Hydroxyl radical generation in peroxymonocarbonate/Co2+ systems: kinetic and mechanistic insights.
Thi Tinh Vu, Ngoc Duy Vu, Thi Bich Viet Nguyen
Abstract
Open AccessThis study investigates the generation of hydroxyl radicals (˙OH) in a peroxymonocarbonate (PMC)-based advanced oxidation process (AOP) catalyzed by Co2+. Steady-state ˙OH concentrations ([˙OH]ss) were quantified using terephthalic acid (TA) as a probe. The presence of PMC alone had negligible effect on ˙OH production, whereas Co2+ markedly enhanced radical formation. Specifically, [˙OH]ss increased from 4.03 × 10-17 M in the H2O2-only system to 2.25 × 10-16 M in H2O2 + Co2+, and from 2.26 × 10-17 M in PMC-only to 3.38 × 10-16 M in PMC/Co2+. This enhancement is attributed to a Fenton-like mechanism involving Co2+. Kinetic analysis revealed first-order dependence on TA concentration (R 2 ≈ 0.99), Langmuir-type dependence on PMC concentration, and linear correlation with Co2+ concentration.

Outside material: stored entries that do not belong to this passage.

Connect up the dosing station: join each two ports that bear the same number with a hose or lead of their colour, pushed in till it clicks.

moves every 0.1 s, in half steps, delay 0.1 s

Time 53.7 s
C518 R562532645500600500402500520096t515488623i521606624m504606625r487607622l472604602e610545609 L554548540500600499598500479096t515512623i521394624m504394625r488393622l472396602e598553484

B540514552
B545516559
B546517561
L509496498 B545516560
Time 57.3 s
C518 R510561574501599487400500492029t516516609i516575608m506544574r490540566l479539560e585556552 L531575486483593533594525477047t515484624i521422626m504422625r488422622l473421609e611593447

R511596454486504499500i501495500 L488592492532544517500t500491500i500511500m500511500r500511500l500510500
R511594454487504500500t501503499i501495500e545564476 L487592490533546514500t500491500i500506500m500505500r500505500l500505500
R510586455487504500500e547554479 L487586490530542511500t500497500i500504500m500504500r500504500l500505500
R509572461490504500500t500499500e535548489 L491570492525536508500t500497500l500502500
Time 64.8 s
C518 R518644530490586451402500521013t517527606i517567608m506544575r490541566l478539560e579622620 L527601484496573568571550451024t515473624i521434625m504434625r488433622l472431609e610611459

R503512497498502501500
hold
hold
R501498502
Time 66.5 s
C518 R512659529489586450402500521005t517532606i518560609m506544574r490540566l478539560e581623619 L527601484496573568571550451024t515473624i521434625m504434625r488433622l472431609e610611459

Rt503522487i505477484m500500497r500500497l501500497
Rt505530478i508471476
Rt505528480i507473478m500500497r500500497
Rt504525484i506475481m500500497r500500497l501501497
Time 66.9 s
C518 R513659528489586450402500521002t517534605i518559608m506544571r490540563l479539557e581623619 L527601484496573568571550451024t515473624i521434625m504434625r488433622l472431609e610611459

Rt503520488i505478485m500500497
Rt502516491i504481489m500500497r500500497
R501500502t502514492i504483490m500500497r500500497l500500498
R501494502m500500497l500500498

Inorganic anions exhibited diverse roles, with Cl- enhancing ˙OH generation by ∼26%, whereas SO4 2- and HPO4 2- suppressed it by ∼35 and ∼25%, respectively. A kinetic model describing radical generation agreed well with experimental data, offering valuable mechanistic insights and highlighting practical applicability of PMC-based AOPs for controlled ˙OH generation.